C’est dans cette optique que la ligne d’aide Priorité Parents a vu le jour, une collaboration de la FQOCF et de LigneParents. Grâce à ce service, les suivis peuvent être effectués de manière régulière à plus long terme, avec un accompagnement personnalisé offert par les intervenants des OCF de chaque région, selon les besoins de chaque parent. « On a voulu resserrer le filet de prévention. On s’est dit qu’on ne pouvait peut-être pas soutenir tous les enfants mais que, si un parent demandait de l’aide, on ne peut pas se permettre de l’échapper », explique Mme Brunet-Kitchen.

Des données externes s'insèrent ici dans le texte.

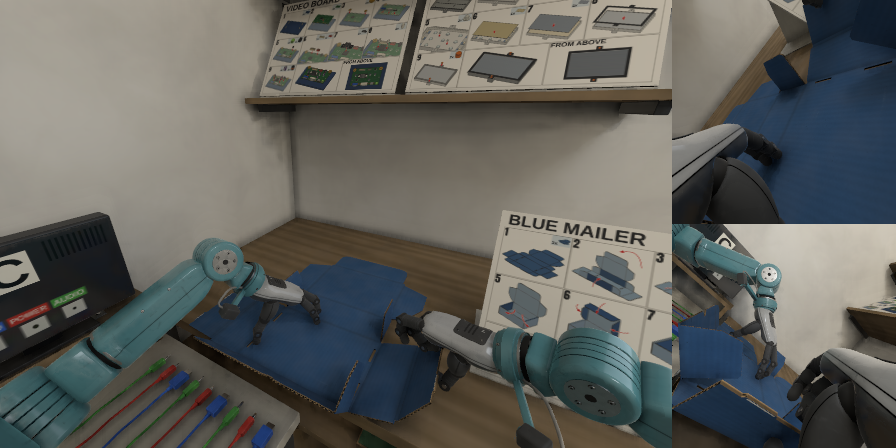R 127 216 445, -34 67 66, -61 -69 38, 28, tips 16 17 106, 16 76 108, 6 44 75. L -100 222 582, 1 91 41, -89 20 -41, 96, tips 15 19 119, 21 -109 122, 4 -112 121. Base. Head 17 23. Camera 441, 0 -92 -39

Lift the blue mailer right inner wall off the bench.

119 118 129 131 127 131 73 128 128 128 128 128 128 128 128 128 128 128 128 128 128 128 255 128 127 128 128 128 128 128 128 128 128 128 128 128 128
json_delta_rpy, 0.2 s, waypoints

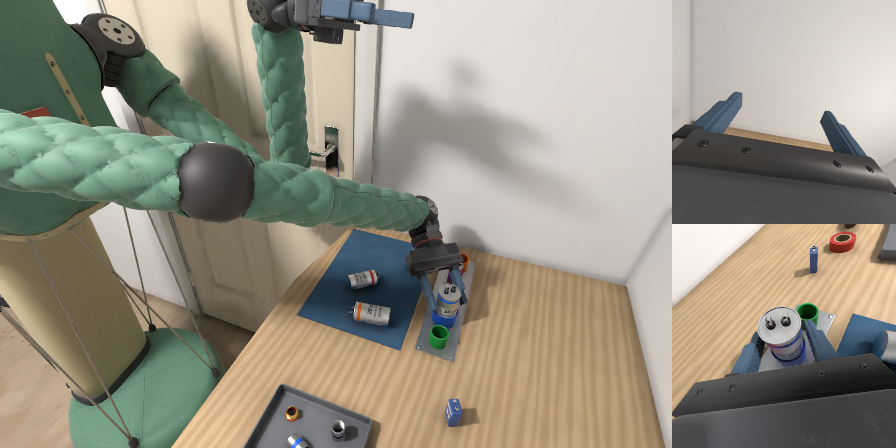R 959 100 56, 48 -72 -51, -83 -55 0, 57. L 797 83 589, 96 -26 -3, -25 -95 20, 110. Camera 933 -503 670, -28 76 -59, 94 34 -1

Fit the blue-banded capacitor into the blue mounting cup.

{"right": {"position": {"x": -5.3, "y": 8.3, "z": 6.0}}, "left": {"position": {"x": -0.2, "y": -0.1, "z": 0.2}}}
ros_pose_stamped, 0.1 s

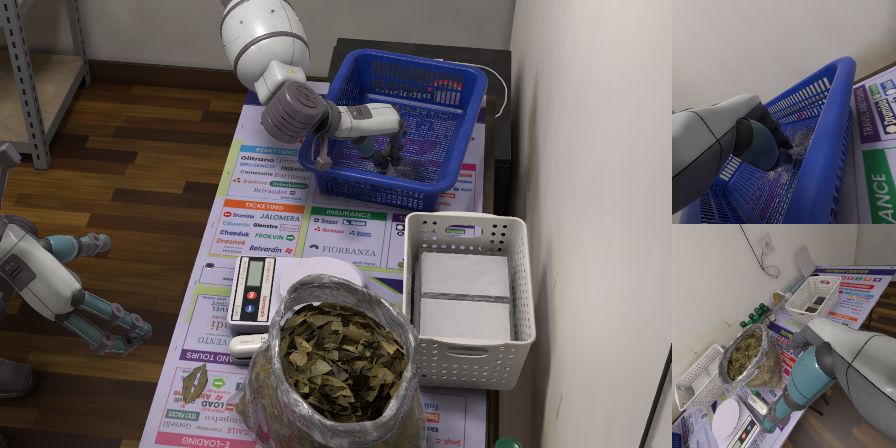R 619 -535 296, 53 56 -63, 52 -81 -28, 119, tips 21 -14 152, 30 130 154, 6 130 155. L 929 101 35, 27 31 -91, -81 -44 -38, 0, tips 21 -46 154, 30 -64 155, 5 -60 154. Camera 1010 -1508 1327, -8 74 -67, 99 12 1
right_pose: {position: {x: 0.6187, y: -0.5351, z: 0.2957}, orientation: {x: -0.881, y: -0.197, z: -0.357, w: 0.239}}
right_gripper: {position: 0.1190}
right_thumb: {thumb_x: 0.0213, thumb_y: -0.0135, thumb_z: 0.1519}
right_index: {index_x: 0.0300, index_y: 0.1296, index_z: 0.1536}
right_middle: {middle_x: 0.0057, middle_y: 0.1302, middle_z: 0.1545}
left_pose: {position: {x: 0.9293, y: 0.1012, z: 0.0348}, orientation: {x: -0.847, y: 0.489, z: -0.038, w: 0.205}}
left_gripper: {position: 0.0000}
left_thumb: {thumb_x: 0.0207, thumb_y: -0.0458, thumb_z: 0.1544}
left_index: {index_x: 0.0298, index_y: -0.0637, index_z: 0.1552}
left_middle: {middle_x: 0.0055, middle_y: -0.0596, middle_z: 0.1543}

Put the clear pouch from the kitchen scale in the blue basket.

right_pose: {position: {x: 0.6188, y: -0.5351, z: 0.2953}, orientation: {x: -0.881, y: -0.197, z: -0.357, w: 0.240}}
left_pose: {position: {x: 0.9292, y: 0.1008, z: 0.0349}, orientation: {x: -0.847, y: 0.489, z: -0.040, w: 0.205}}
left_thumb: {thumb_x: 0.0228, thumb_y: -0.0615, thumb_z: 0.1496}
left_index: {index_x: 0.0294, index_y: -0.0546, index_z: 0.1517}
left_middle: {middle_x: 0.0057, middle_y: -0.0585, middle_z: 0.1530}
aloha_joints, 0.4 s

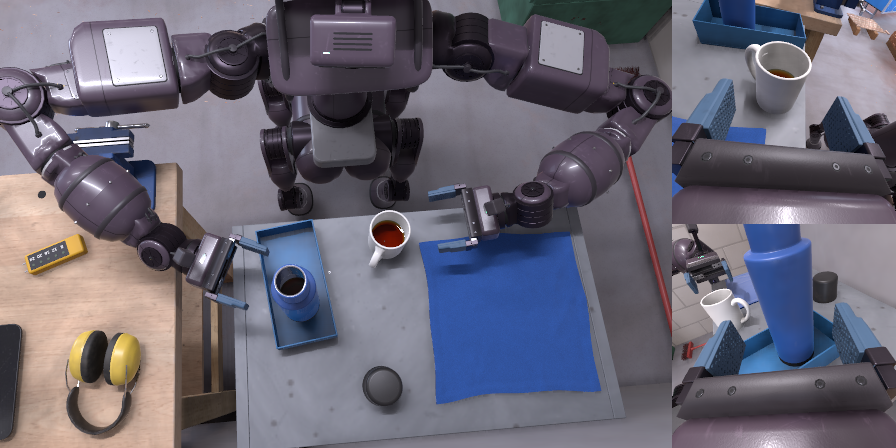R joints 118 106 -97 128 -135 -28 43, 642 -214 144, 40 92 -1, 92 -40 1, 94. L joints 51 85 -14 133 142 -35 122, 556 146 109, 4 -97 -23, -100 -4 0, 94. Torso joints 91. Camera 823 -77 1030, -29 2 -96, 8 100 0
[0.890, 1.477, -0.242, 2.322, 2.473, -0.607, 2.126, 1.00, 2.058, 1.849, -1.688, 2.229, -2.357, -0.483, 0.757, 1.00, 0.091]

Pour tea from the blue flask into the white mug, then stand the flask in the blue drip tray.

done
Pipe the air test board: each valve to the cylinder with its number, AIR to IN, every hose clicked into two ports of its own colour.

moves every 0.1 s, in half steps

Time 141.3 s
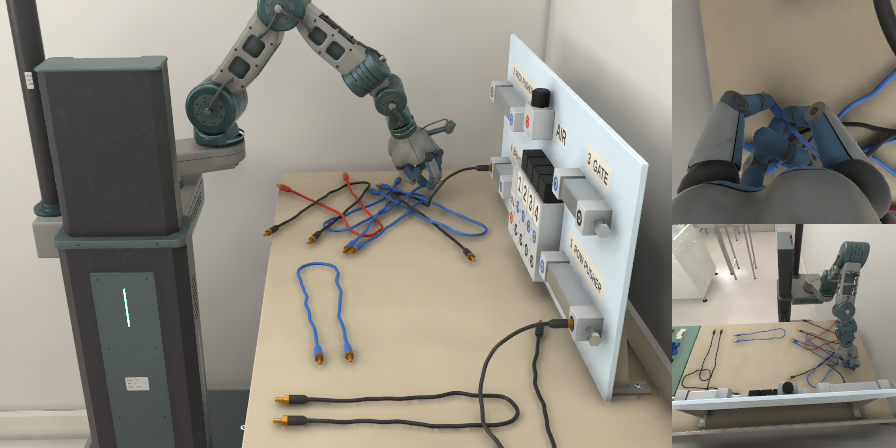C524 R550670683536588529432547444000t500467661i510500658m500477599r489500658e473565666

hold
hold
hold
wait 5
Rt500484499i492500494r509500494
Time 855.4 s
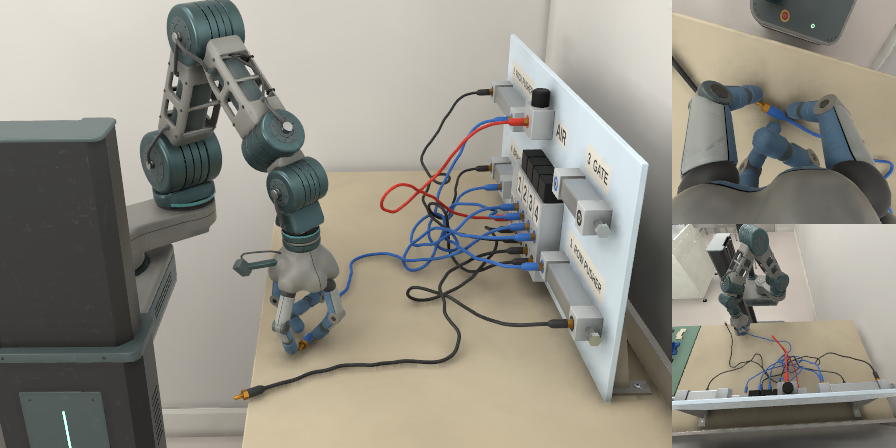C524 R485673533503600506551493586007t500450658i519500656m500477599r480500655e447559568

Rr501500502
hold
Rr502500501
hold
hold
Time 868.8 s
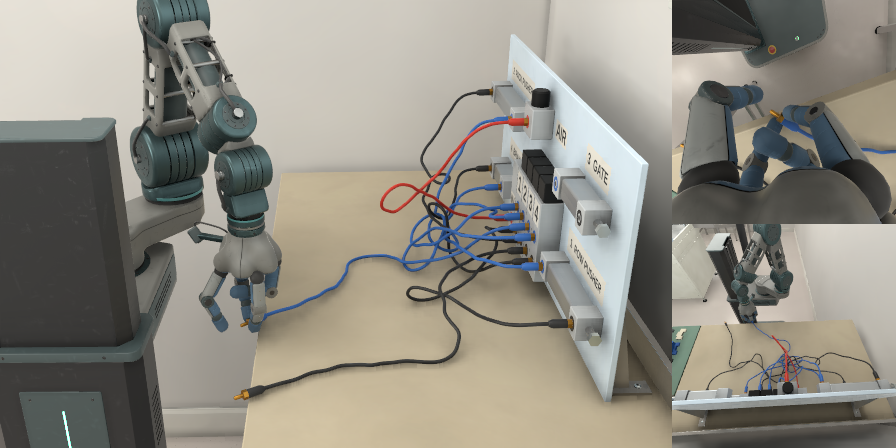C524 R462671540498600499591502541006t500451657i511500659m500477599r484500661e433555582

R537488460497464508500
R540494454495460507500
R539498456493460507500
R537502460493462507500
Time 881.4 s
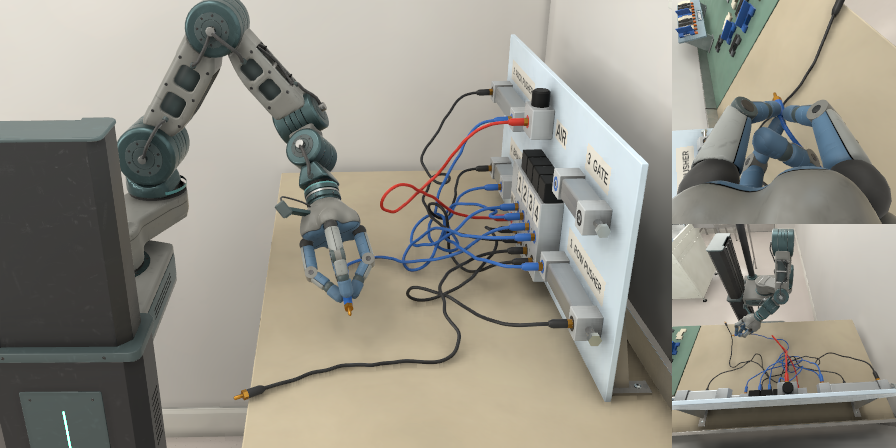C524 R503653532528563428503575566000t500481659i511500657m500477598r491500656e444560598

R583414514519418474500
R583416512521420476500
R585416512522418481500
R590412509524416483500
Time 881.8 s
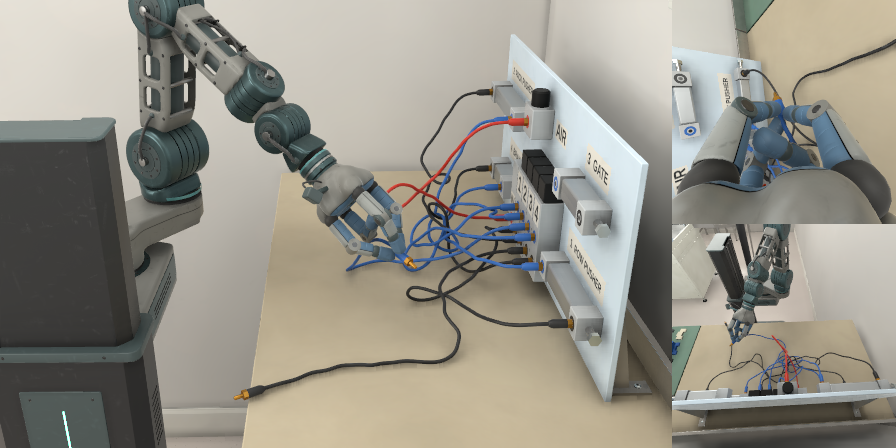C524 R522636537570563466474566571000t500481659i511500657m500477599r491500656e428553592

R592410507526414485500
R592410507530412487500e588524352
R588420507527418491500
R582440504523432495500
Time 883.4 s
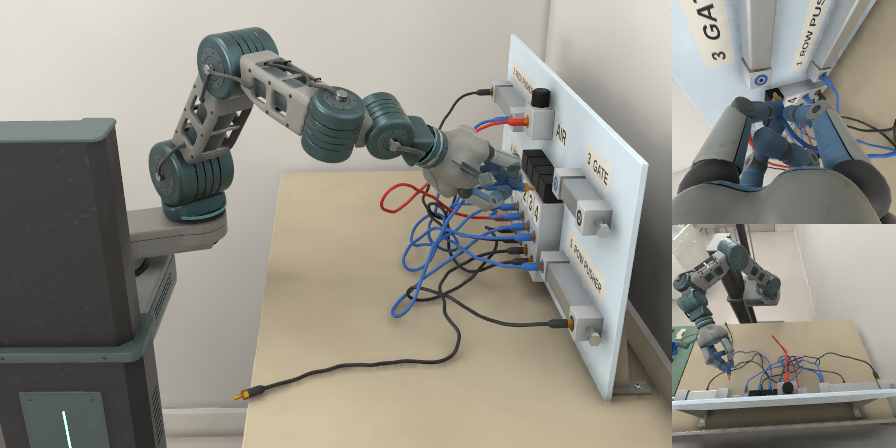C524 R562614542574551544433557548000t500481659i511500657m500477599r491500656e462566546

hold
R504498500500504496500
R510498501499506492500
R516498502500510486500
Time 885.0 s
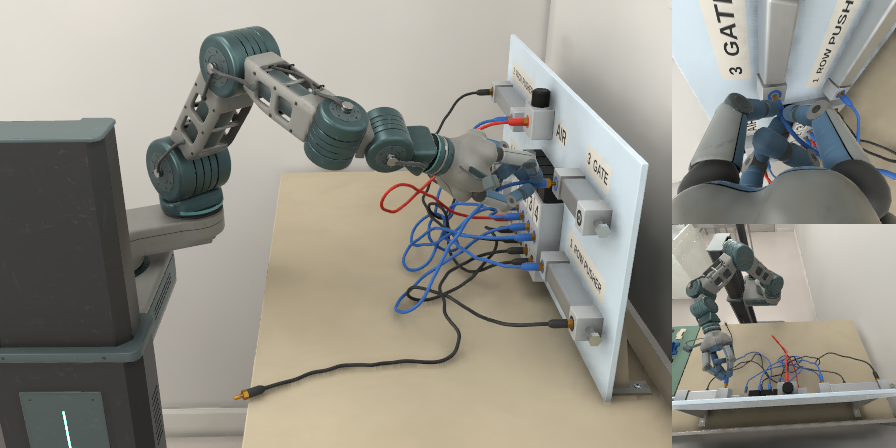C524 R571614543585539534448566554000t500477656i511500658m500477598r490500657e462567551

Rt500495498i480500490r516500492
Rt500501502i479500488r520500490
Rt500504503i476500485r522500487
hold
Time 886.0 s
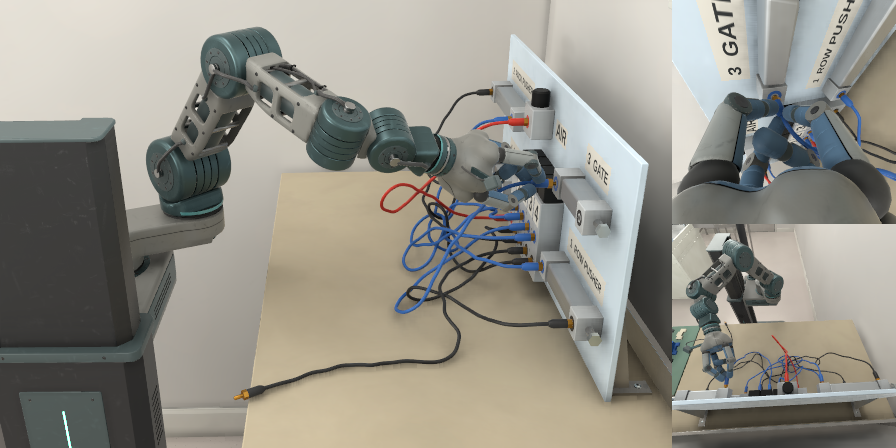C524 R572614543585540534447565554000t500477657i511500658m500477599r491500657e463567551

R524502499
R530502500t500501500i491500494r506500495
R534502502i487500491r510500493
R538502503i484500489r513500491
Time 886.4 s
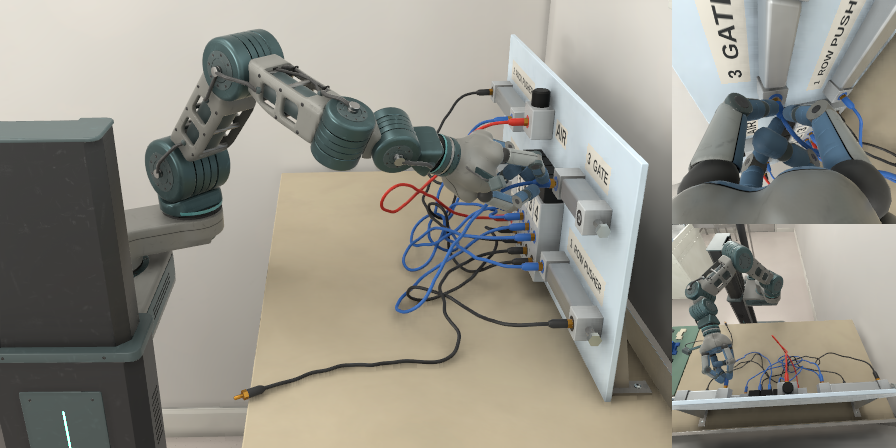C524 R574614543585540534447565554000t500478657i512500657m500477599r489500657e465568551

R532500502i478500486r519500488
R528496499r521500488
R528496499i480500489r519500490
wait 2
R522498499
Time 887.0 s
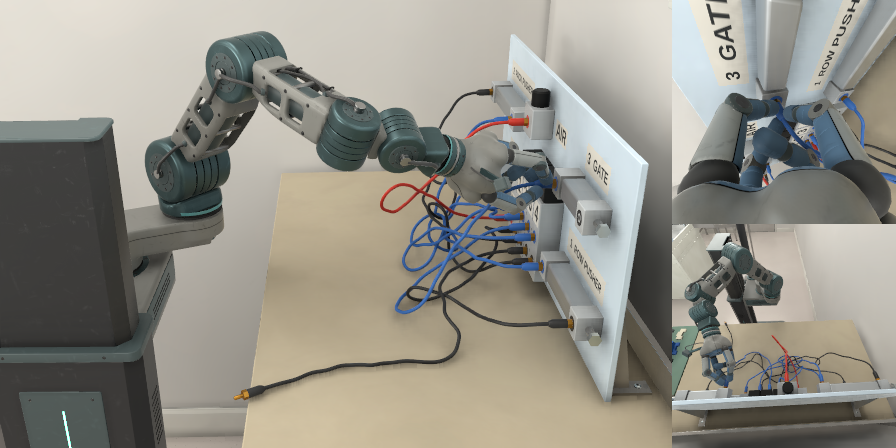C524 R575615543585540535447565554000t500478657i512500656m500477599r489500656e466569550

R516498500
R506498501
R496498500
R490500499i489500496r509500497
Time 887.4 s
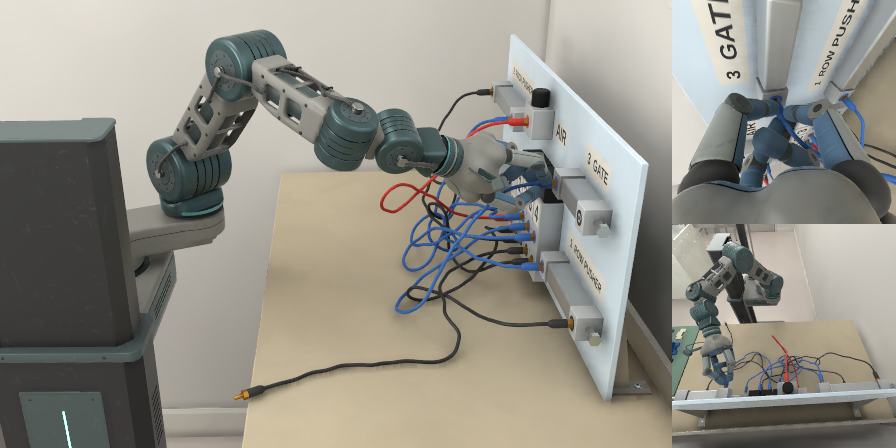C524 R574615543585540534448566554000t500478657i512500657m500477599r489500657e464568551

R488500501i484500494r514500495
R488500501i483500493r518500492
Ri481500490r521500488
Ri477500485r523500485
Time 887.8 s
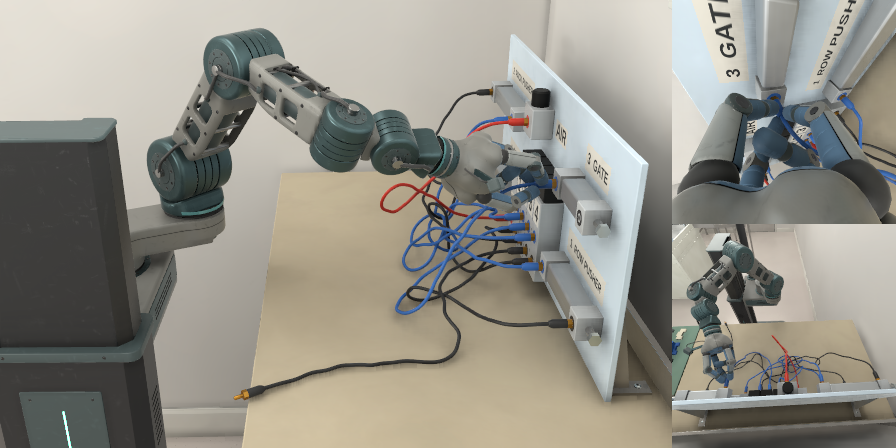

Après quatre semaines d’activités, les chiffres démontrent que 87 % des utilisateurs de ce service sont des mères, et près de la moitié d’entre elles vient de Montréal et de la Montérégie.

 

Des ressources malgré le peu de ressources

Il est bien connu que les organismes communautaires ne roulent pas sur l’or. Pour compenser la fermeture des écoles, de nombreuses initiatives sont en branle pour garder un contact humain. À Laval, par exemple, les 6-12 ans qui fréquentaient La maison des enfants Le Dauphin peuvent compter sur au moins deux rencontres Zoom par semaine, avec des activités dirigées par leurs intervenants. L’organisme offre également du tutorat privé virtuel gratuit à ces enfants à forte proportion issus de l’immigration récente. 

De nombreuses organisations offrent également le service de répit-poussette. Le concept : promener les enfants en poussette pendant une heure afin d’accorder du répit aux parents. Pour les jeunes, la ligne Jeunesse, J’écoute demeure le seul service de soutien à l'échelle du pays qui est accessible 24/7 pour les jeunes. Les écoles secondaires demeurant fermées et les adolescents ayant de grands besoins émotifs et sociaux, ce service devient d’autant plus essentiel en cette période de crise. 

 

* Jeanne et Marcia préfèrent garder l’anonymat.